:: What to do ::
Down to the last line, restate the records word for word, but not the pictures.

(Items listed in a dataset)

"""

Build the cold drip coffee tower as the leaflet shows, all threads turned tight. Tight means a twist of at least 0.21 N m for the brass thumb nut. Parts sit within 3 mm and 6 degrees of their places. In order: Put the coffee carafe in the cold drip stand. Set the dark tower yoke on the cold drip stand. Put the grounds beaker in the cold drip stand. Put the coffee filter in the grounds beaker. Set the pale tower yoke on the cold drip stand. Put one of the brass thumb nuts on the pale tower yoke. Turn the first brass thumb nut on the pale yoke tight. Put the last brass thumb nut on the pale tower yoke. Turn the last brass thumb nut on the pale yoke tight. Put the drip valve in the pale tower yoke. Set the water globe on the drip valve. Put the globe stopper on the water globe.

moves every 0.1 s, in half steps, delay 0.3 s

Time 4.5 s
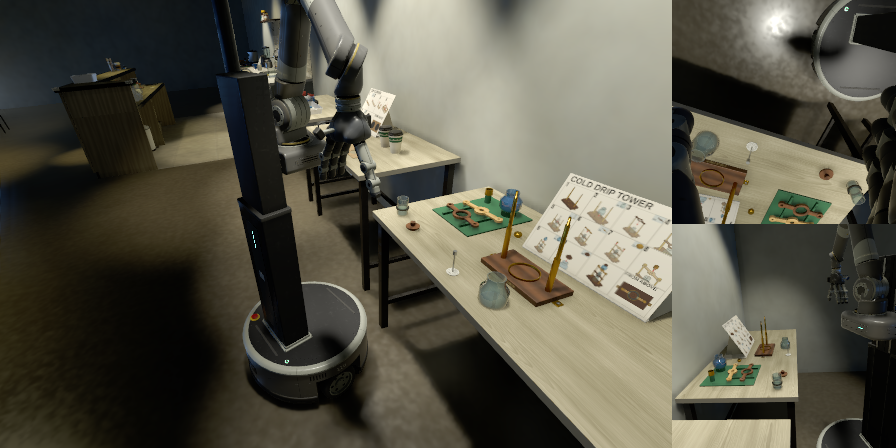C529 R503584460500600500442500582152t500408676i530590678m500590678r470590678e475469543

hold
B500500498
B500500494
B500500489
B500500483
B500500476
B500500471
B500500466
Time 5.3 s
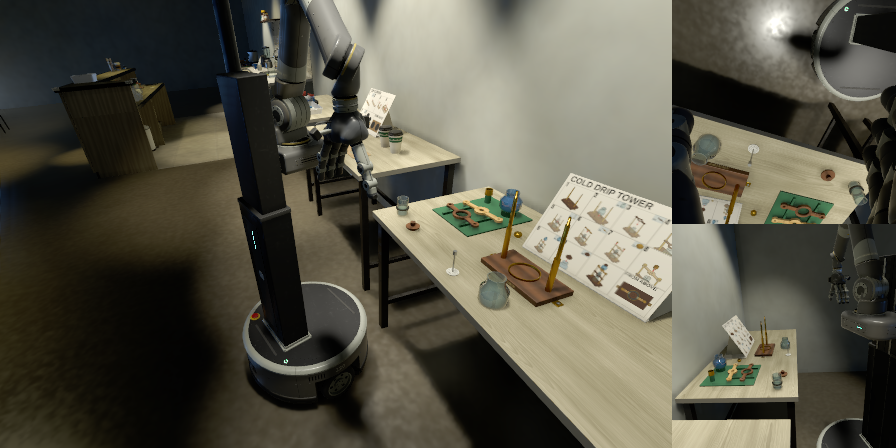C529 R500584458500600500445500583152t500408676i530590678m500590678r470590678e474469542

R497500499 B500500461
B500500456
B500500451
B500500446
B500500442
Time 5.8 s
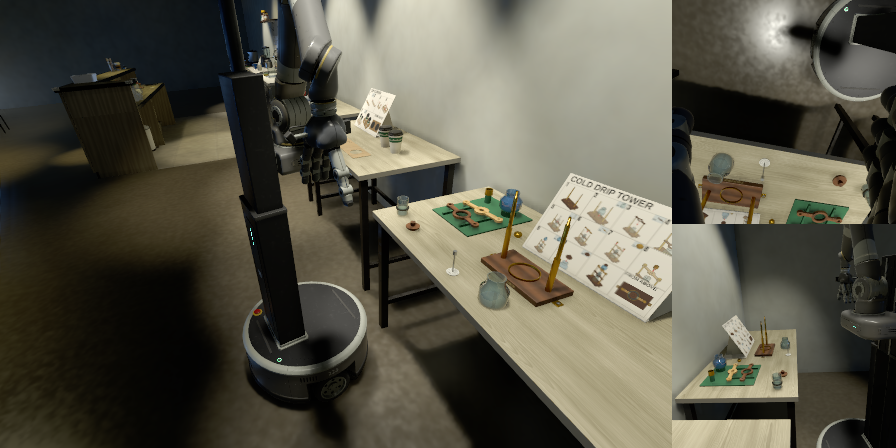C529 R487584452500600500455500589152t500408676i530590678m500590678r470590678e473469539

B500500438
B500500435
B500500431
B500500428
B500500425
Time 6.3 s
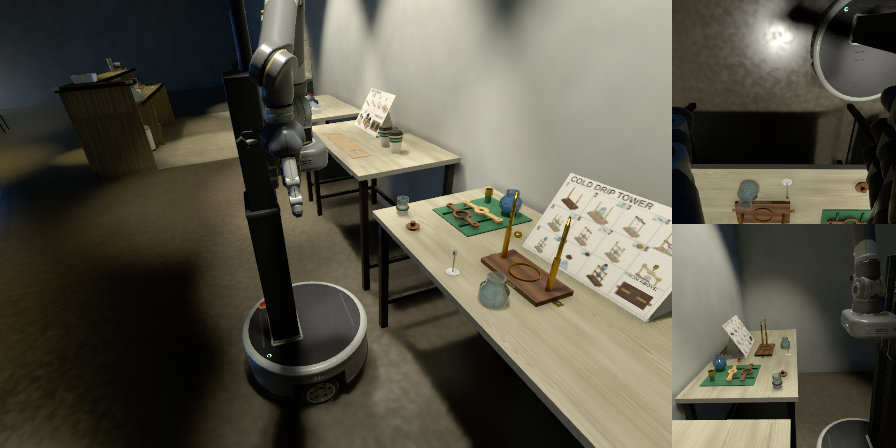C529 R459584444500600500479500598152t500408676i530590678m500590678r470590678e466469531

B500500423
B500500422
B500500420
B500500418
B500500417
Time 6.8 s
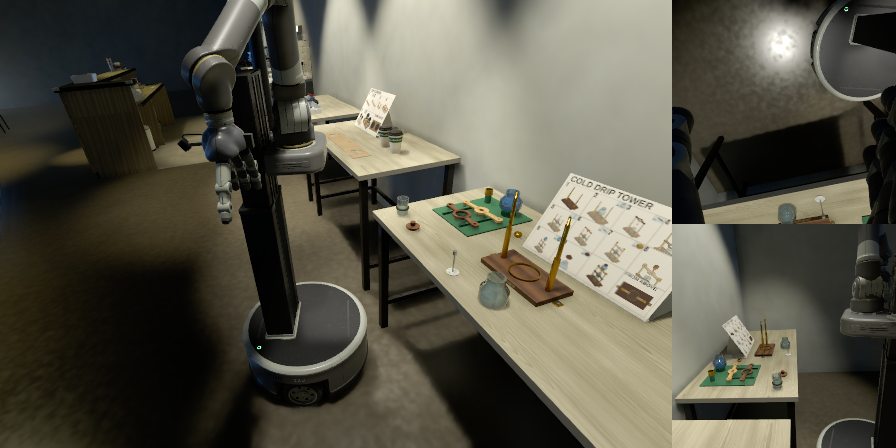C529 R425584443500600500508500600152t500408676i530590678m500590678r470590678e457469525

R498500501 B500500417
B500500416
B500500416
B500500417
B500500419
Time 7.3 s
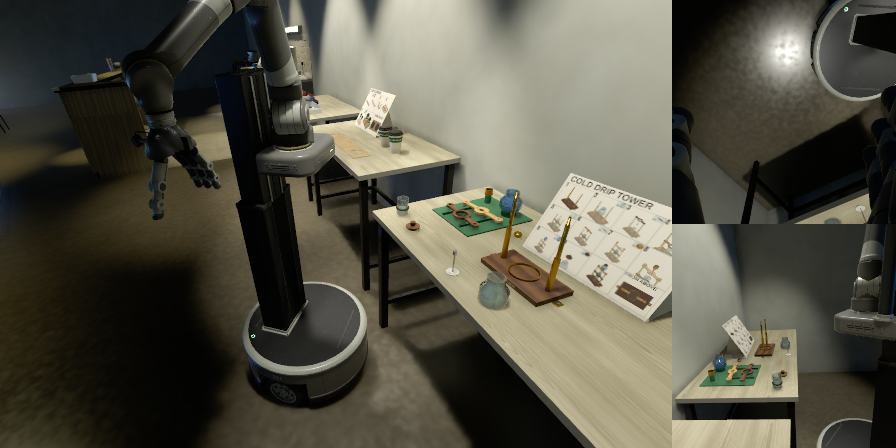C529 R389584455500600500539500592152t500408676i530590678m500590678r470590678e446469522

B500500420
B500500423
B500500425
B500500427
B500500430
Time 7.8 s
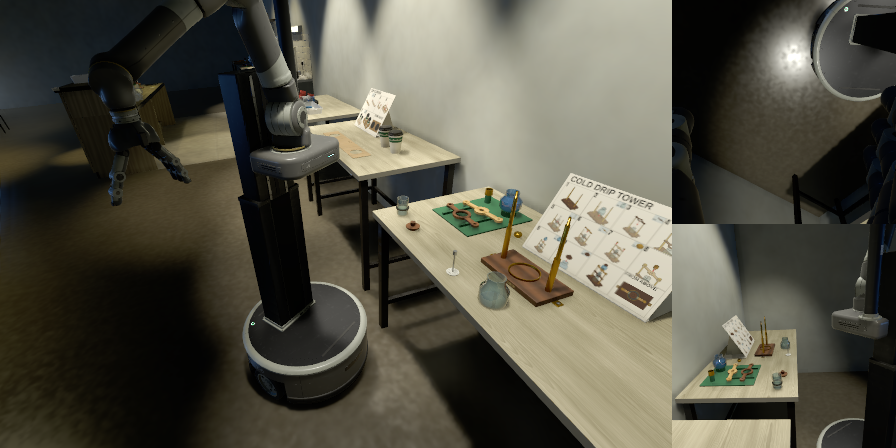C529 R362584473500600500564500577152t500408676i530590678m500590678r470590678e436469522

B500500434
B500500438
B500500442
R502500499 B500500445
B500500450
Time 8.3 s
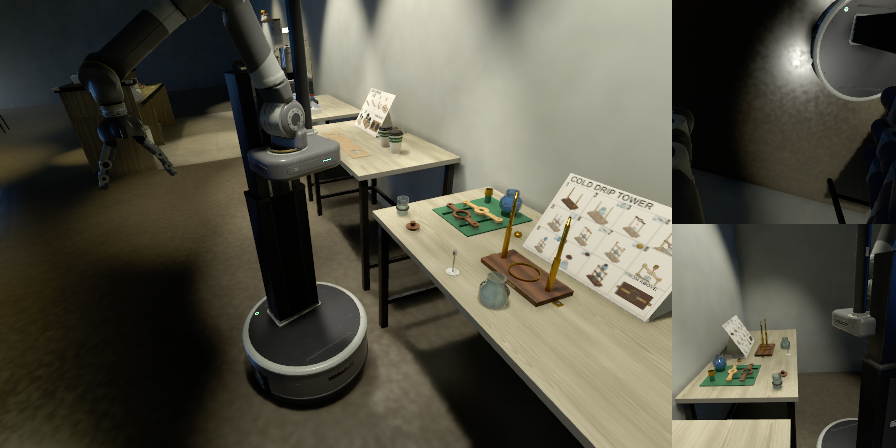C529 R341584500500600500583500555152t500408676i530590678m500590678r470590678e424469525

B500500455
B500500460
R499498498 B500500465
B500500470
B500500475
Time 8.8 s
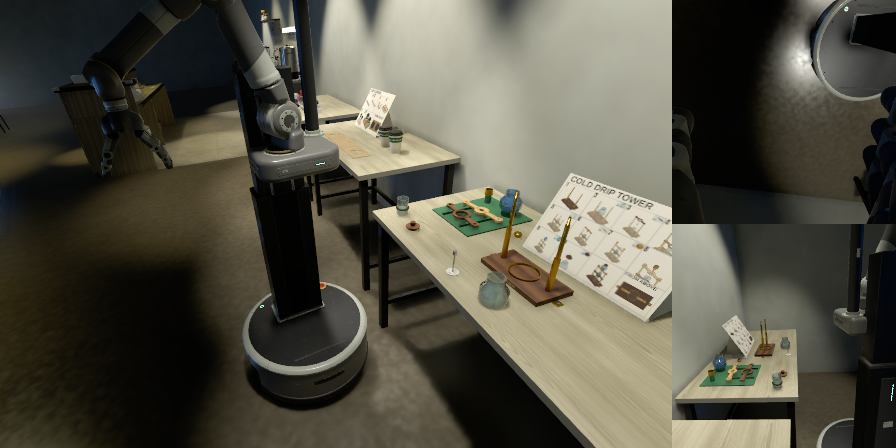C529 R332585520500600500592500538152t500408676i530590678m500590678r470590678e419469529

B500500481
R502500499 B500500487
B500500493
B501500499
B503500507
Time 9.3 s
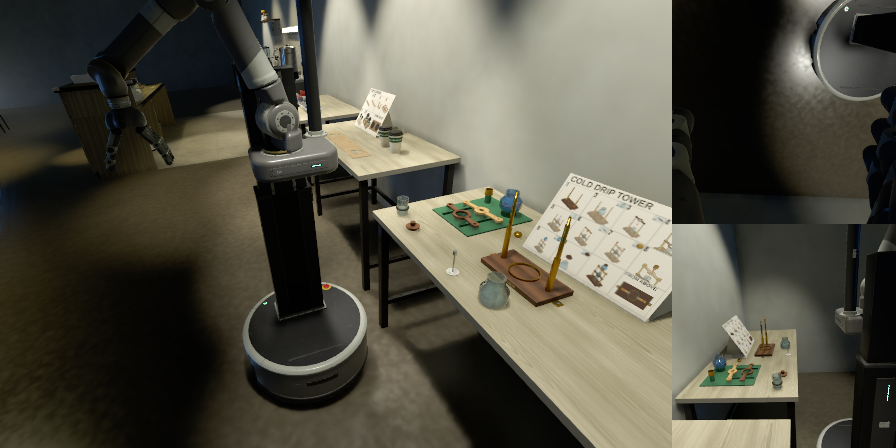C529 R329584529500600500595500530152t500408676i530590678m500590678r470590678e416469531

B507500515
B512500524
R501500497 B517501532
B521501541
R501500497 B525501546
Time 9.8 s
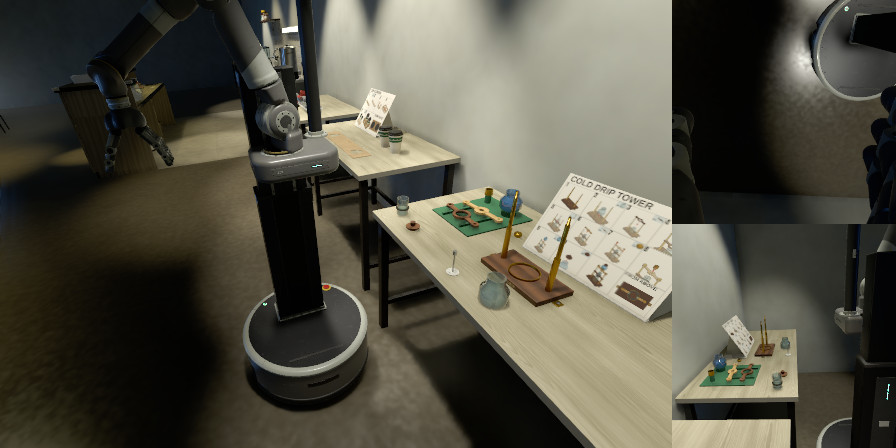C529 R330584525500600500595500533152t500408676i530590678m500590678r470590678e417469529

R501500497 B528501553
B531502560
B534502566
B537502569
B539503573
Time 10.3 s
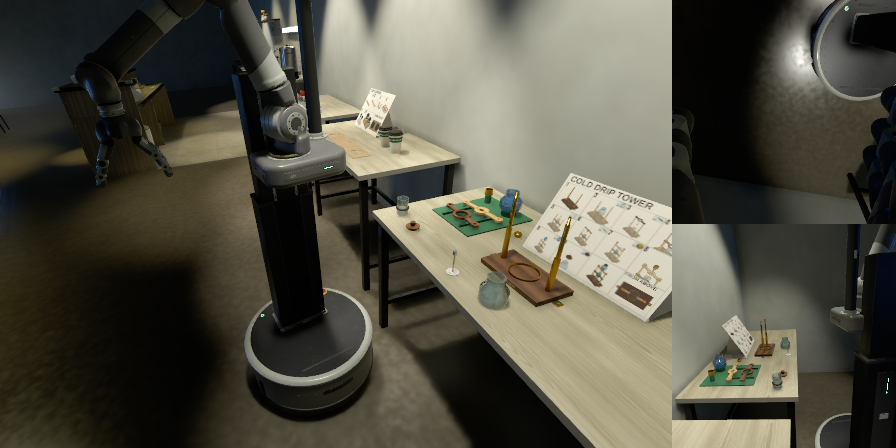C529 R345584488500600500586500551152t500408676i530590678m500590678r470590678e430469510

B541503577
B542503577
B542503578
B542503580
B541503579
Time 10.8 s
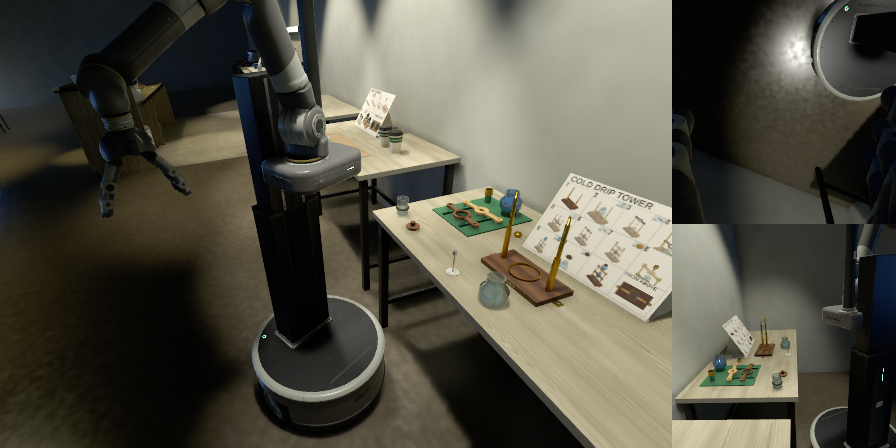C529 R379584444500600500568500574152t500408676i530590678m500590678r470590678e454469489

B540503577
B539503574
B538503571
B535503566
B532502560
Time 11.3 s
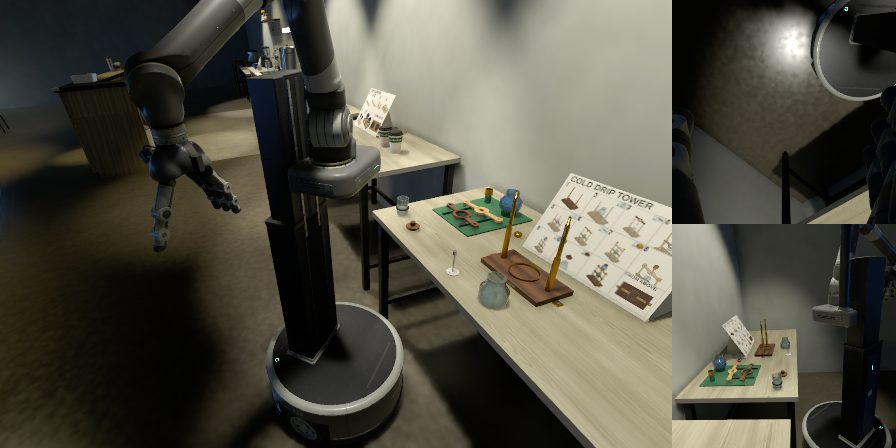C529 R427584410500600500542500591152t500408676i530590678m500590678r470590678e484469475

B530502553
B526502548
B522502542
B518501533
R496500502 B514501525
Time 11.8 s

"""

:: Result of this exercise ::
Build the cold drip coffee tower as the leaflet shows, all threads turned tight. Tight means a twist of at least 0.21 N m for the brass thumb nut. Parts sit within 3 mm and 6 degrees of their places. In order: Put the coffee carafe in the cold drip stand. Set the dark tower yoke on the cold drip stand. Put the grounds beaker in the cold drip stand. Put the coffee filter in the grounds beaker. Set the pale tower yoke on the cold drip stand. Put one of the brass thumb nuts on the pale tower yoke. Turn the first brass thumb nut on the pale yoke tight. Put the last brass thumb nut on the pale tower yoke. Turn the last brass thumb nut on the pale yoke tight. Put the drip valve in the pale tower yoke. Set the water globe on the drip valve. Put the globe stopper on the water globe.

moves every 0.1 s, in half steps, delay 0.3 s

Time 4.5 s
C529 R503584460500600500442500582152t500408676i530590678m500590678r470590678e475469543

hold
B500500498
B500500494
B500500489
B500500483
B500500476
B500500471
B500500466
Time 5.3 s
C529 R500584458500600500445500583152t500408676i530590678m500590678r470590678e474469542

R497500499 B500500461
B500500456
B500500451
B500500446
B500500442
Time 5.8 s
C529 R487584452500600500455500589152t500408676i530590678m500590678r470590678e473469539

B500500438
B500500435
B500500431
B500500428
B500500425
Time 6.3 s
C529 R459584444500600500479500598152t500408676i530590678m500590678r470590678e466469531

B500500423
B500500422
B500500420
B500500418
B500500417
Time 6.8 s
C529 R425584443500600500508500600152t500408676i530590678m500590678r470590678e457469525

R498500501 B500500417
B500500416
B500500416
B500500417
B500500419
Time 7.3 s
C529 R389584455500600500539500592152t500408676i530590678m500590678r470590678e446469522

B500500420
B500500423
B500500425
B500500427
B500500430
Time 7.8 s
C529 R362584473500600500564500577152t500408676i530590678m500590678r470590678e436469522

B500500434
B500500438
B500500442
R502500499 B500500445
B500500450
Time 8.3 s
C529 R341584500500600500583500555152t500408676i530590678m500590678r470590678e424469525

B500500455
B500500460
R499498498 B500500465
B500500470
B500500475
Time 8.8 s
C529 R332585520500600500592500538152t500408676i530590678m500590678r470590678e419469529

B500500481
R502500499 B500500487
B500500493
B501500499
B503500507
Time 9.3 s
C529 R329584529500600500595500530152t500408676i530590678m500590678r470590678e416469531

B507500515
B512500524
R501500497 B517501532
B521501541
R501500497 B525501546
Time 9.8 s
C529 R330584525500600500595500533152t500408676i530590678m500590678r470590678e417469529

R501500497 B528501553
B531502560
B534502566
B537502569
B539503573
Time 10.3 s
C529 R345584488500600500586500551152t500408676i530590678m500590678r470590678e430469510

B541503577
B542503577
B542503578
B542503580
B541503579
Time 10.8 s
C529 R379584444500600500568500574152t500408676i530590678m500590678r470590678e454469489

B540503577
B539503574
B538503571
B535503566
B532502560
Time 11.3 s
C529 R427584410500600500542500591152t500408676i530590678m500590678r470590678e484469475

B530502553
B526502548
B522502542
B518501533
R496500502 B514501525
Time 11.8 s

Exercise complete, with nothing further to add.